What is the correct approach that we need to use to enable the support for AWQ with IPEX repo?

Config used:

alexsin368 commented 3 days ago

@Pradeepa99 The release notes mention more support for AWQ format support and it seems it is referring to the usage of ipex.llm.optimize where you can specify the quant_method as 'gptq' or 'awq' for the low_precision_checkpoint argument.

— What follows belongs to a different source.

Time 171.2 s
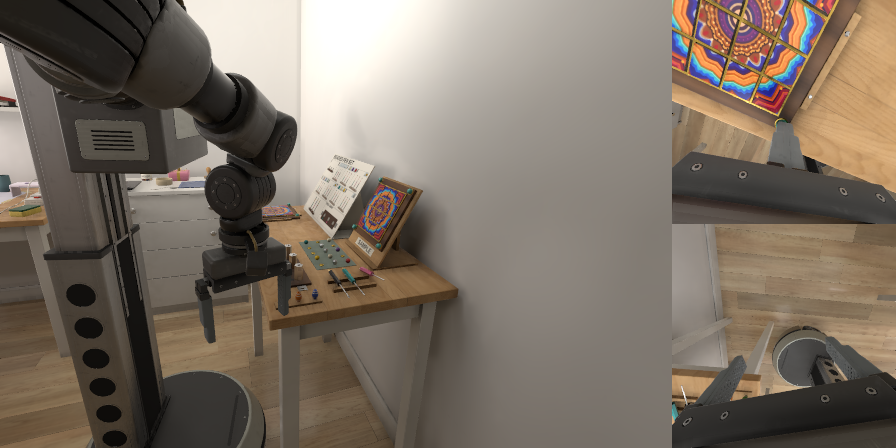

Details here: https://intel.github.io/intel-extension-for-pytorch/cpu/2.5.0+cpu/tutorials/api_doc.html#ipex.llm.optimize

Let us know if this helps put you on the right track.

Pradeepa99 commented 2 days ago

@alexsin368

Thank you for sharing this.

I have three questions to get clarified further.

  1. I found this testcase example to load the AWQ format to ipex.llm.optimize API. - Did you mean this approach to integrate AWQ support in ipex.llm.optimize ?

  2. I found this ⁠example for GPTQ, where they use ipex.quantization.gptq to generate the checkpoint for GPTQ. - Do we have any similar API to generate the checkpoints for AWQ format as well?

  3. Currently, I am following the approach mentioned here from ITREX to generate the quantized model.
    File: https://github.com/intel/intel-extension-for-transformers/blob/main/examples/huggingface/pytorch/text-generation/quantization/run_generation_cpu_woq.py - Can we quantize the models in the above method or do we follow any specific approach to quantize the models?